PEANUTS can be run in simple mode, for quick computations directly from the command line, as well as in expert mode, in which case the user provides a set of comprehensive instructions in the form of a YAML file. The expert mode is thus ideal for scripting, as it exploits all the possible functionalities of PEANUTS, and to perform simple explorations of the parameter space, as it natively allows the scanning of various input parameters on a grid.
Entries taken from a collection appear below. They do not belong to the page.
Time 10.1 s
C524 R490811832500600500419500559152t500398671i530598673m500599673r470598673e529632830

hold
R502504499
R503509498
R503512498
We extensively validated PEANUTS against the results of the SNO experiment, and provide ready-to-run scripts to reproduce our results. We observed excellent agreement for the survival probability at Sun surface, distorted neutrino spectra for the \({}^8B\) and hep channels, annual nadir exposure and ability to reproduce the profile likelihood of the Phase I of the experiment for the parameters \(\theta _{12}\) and \(\Delta m^2_{21}\). We also validated our analytic computation of the evolved neutrino state with a numerical solution, and find excellent agreement on a wide range of energies. We performed a quick estimation of the CPU time scaling of the analytical and numerical computations with the number of evaluations, and conclusively found our analytical implementation to significantly outperform the numerical one for as few as \({\mathcal {O}}(10)\) evaluations. We also compared our results with those of nuSQuIDS and found good agreement as well. As with the numerical implementation, we found that our analytical solution vastly outperforms nuSQuIDS in terms of the computational time. PEANUTS thus presents a very fast alternative to existing tools without appreciable loss of precision. Therefore, due to its speed and user-friendly interface, we argue that PEANUTS is a very capable and useful tool for the computation of the propagation of neutrinos in the Sun and through Earth and a crucial addition to the software toolbox of the neutrino physics community.

Concerning the limitations of the software, the current PEANUTS version assumes adiabatic evolution within the Sun, which provides an excellent approximation for solar neutrino energies given the currently allowed range of oscillation parameters; the user is thus encouraged to check the validity of this regime if working in non-standard scenarios. We also stress that the code assumes coherent forward scattering for the propagation of neutrinos in matter: for Earth-type densities, inelastic scattering becomes important at energies above the TeV scale, and such effects must thus be taken into account. We plan to incorporate a more general routine for the arbitrary evolution of neutrinos in the Sun in a future version of PEANUTS. For inelastic scattering, other softwares are currently available, cf. e.g. [62, 69,70,71,72,73]. Though PEANUTS v1.0 does not yet provide all the functionalities that other software tools have, it vastly outperforms them in speed, which can be a critical factor in e.g. global studies, where the number of evaluations is very large.

Further improvements that will extend the scope of PEANUTS are under investigation, most notably the implementation of algorithms for the automatic computation of the atmospheric neutrino flux at a given location, as well as the simulation of accelerator neutrinos beams.